Summer ended on Saturday at 4:49 am. No, this was not the moment the din and energy of 40,000 students descending upon us here in State College made itself felt – that actually began already on Friday. Nor was it the moment a reveler practicing for the new semester at the number three party school in the country woke me – that was 3:30 am on Sunday.  Rather, it was the moment the Obama campaign sent the email and text message that announced that Obama had selected Joe Biden as his running mate.
Although the choice may have been made while Obama was on vacation, it had all the seriousness and weight of the fall. The decision speaks well of Obama and his campaign:
  • It was magnanimous as Obama had to look beyond the harsh and destructive comments Biden had directed against him in order to make a “wise and self-aware” decision that is in the best interest of the country.

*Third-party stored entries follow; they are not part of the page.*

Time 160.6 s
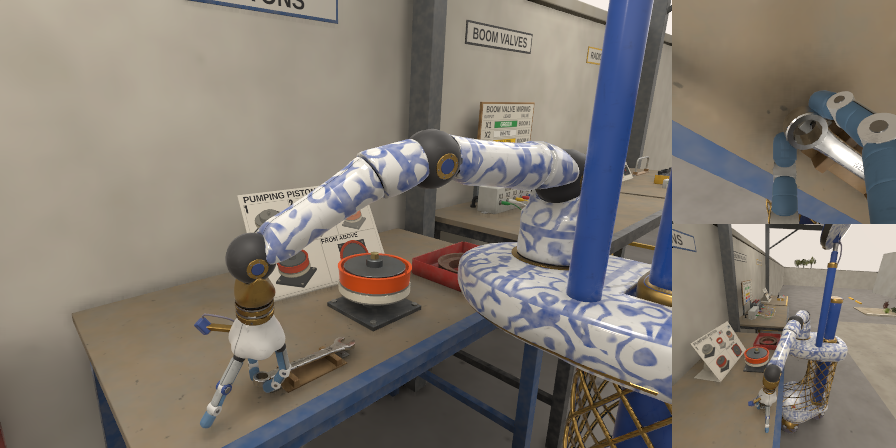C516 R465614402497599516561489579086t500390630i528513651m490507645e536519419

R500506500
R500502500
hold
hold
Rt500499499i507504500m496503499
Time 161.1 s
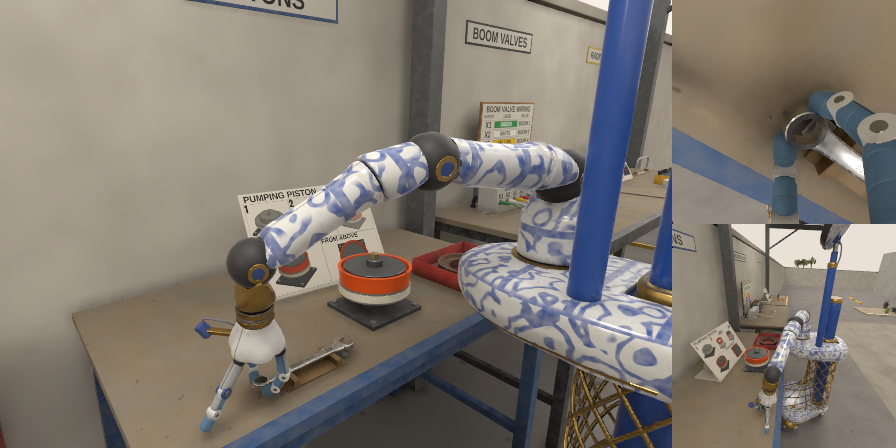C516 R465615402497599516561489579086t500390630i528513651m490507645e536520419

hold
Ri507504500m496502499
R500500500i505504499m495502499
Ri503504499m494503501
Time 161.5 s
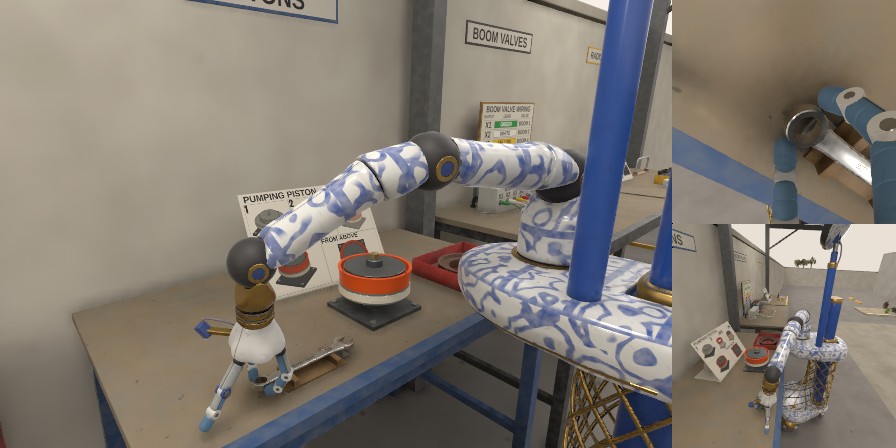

  • It was done with discipline: in holding Biden’s name in confidence for an extended period of time, Obama illustrated the organizational discipline of his campaign and staff.
  • The process by which the decision was made public reflected foresight and technological savvy: in announcing the decision directly to supporters via text message and email, the Obama campaign showed a keen ability to communicate with people wherever they are and won for itself a powerful Get Out the Vote tool it will use on election day. It also circumvented the elaborate filtering mechanisms of the mainstream media.
Beyond this, however, the decision marked a decisive turn away from the foreign policy hubris of the Bush Administration, a hubris on which McCain seems to be doubling down. In responding to the crisis in Georgia, for example, Obama charted a strong but measured course of action that began with a call for dialogue. Obama’s politics of engagement and dialogue has long been championed by Biden, who himself helped draft a resolution that urged increased diplomacy in order to dismantle Saddam Hussein’s weapons program even if it ultimately gave authorization to use military force as a last resort.  For his part, McCain turned to hyperbole in responding to the Russian action in South Ossetia and Abkhazia: by insisting that “today, we are all Georgians” and inserting himself directly into the crisis by calling Georgian President Mikheil Saakashivili, McCain over-reached and undermined the response of the sitting President of the United States.
Now that the summer is over, it will be necessary to turn to the weightier issues of the fall. If the summer witnessed the abandonment of a promised civility for Steve Schmidt’s spiteful, Karl Rove-style tactics that appeal to our worst selves, trading on hatred, fear and resentment, let the fall bring a serious discussion of policy, of perspective, of priorities and indeed, of philosophy.
I can only hope that the beginning of such a fall was announced by the appearance of that email at 4:49 am this past Saturday morning.